An important difference is that writing to the database only happened in two of the steps at the end, so the (distinct) database only contains those tables

duckdb targets/slowbooks_r.duckdb

DuckDB v1.5.2 (Variegata)
Enter ".help" for usage hints.
slowbooks_r D show tables;
┌──────────────────────┐
│         name         │
│       varchar        │
├──────────────────────┤
│ mart_monthly_summary │
│ mart_transactions    │
└──────────────────────┘

There’s nothing stopping me from also adding a write_to_duckdb() (a function which just opens the database, writes a table, then closes) call for any of the other steps, but I was satisfied that I am building the same thing in both cases.

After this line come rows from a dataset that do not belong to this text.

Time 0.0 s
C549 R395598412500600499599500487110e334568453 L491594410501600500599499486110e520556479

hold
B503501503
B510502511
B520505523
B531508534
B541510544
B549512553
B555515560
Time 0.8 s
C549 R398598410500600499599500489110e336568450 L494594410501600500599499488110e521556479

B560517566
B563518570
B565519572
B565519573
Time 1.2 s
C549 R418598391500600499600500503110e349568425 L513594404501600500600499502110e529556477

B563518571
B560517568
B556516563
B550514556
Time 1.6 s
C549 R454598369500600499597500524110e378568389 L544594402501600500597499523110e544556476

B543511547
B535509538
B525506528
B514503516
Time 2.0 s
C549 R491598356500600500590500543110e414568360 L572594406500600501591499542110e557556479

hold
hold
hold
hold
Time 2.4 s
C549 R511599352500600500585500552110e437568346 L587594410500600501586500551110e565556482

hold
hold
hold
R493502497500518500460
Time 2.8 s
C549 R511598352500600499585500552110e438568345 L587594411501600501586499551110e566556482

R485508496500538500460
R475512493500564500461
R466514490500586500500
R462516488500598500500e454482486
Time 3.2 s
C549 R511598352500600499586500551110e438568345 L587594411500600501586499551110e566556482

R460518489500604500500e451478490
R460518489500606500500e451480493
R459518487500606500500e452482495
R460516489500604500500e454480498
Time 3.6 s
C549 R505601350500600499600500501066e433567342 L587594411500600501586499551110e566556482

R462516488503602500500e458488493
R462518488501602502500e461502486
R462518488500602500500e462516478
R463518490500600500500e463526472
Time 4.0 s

Top of this section | ⬆️ Table of Contents

DAG / Visualisation / Docs

The similarity to a Makefile of these approaches depends on being able to determine what has ‘changed’ and what is the same, and this is where the two approaches differ. Both consider the workflow as a Directed Acyclic Graph (DAG) with steps taking dependencies on previous steps or data sources. This means I can visualise the workflow as a graph, but also makes for some important differences between how things actually run.

Every time I run dbt build the entire model is re-run. If the model is ‘incremental’ then it won’t need to do a full CREATE TABLE or re-categorise existing records every time, but all of the steps will be re-run. This also makes for more complexity if I do want to re-categorise existing records, in which case I need to add --full-refresh to the build step.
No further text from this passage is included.